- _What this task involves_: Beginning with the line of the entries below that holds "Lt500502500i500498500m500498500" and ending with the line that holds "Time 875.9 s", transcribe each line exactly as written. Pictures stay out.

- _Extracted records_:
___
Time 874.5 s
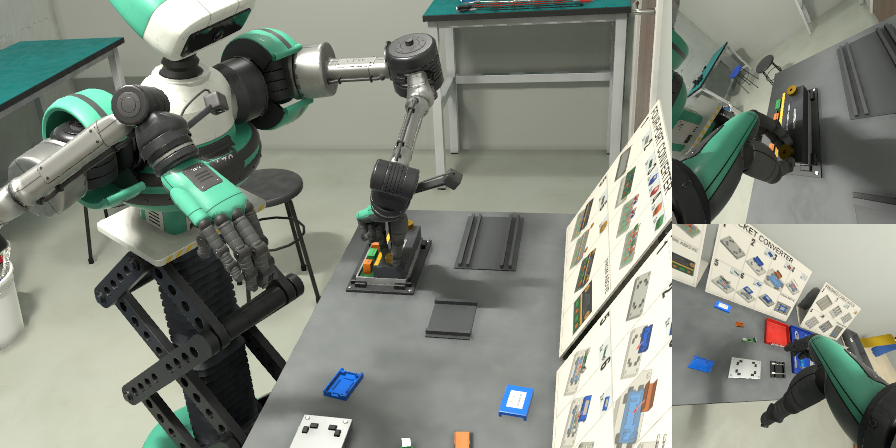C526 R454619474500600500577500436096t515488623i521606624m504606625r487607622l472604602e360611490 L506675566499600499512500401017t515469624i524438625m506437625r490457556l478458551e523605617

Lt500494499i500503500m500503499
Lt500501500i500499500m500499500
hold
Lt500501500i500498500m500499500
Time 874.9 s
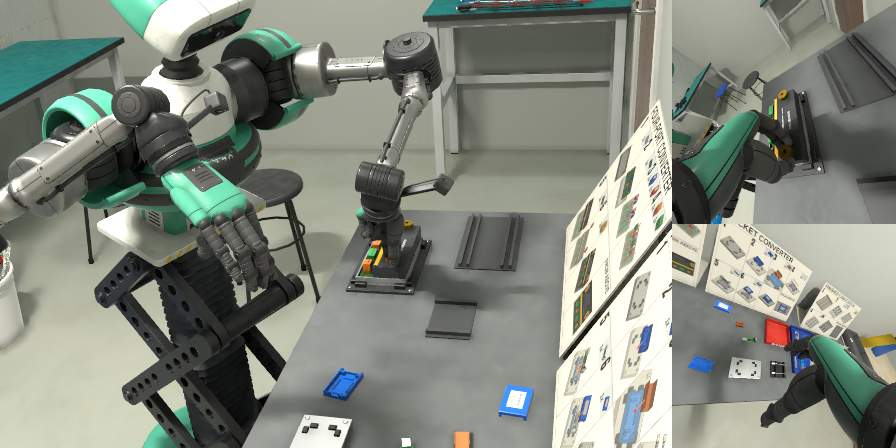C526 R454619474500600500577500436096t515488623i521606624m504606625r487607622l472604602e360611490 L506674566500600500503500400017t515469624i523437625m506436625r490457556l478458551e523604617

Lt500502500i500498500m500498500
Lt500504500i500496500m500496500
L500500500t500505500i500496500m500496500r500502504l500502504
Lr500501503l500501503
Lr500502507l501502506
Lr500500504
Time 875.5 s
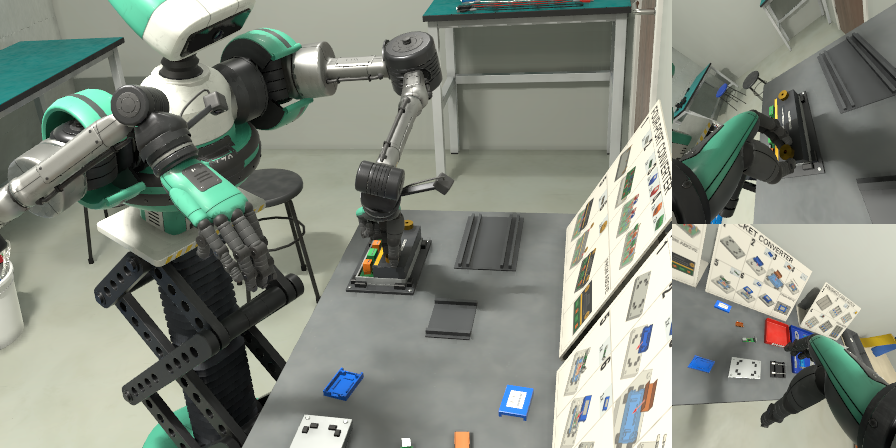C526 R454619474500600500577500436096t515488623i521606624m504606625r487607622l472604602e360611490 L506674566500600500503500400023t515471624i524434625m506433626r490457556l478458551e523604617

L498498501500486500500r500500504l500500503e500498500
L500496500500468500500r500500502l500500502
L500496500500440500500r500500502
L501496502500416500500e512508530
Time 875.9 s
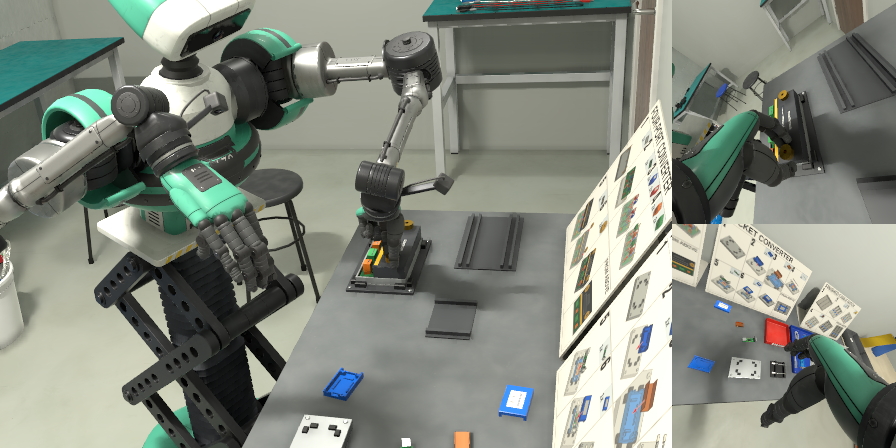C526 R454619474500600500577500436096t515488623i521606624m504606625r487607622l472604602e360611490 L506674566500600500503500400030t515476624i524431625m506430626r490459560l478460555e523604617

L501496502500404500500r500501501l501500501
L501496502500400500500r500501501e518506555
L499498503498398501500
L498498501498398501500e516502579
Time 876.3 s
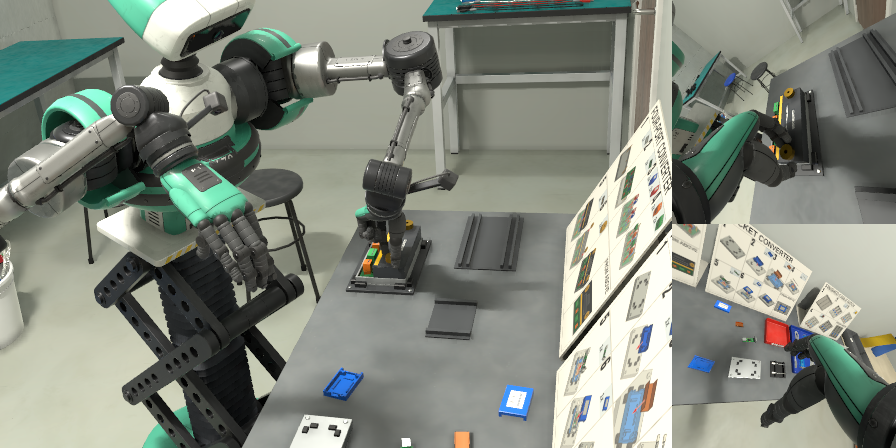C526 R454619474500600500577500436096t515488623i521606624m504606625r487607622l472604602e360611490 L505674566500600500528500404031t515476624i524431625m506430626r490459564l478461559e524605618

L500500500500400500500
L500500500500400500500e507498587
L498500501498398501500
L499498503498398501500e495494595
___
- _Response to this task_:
Lt500502500i500498500m500498500
Lt500504500i500496500m500496500
L500500500t500505500i500496500m500496500r500502504l500502504
Lr500501503l500501503
Lr500502507l501502506
Lr500500504
Time 875.5 s
C526 R454619474500600500577500436096t515488623i521606624m504606625r487607622l472604602e360611490 L506674566500600500503500400023t515471624i524434625m506433626r490457556l478458551e523604617

L498498501500486500500r500500504l500500503e500498500
L500496500500468500500r500500502l500500502
L500496500500440500500r500500502
L501496502500416500500e512508530
Time 875.9 s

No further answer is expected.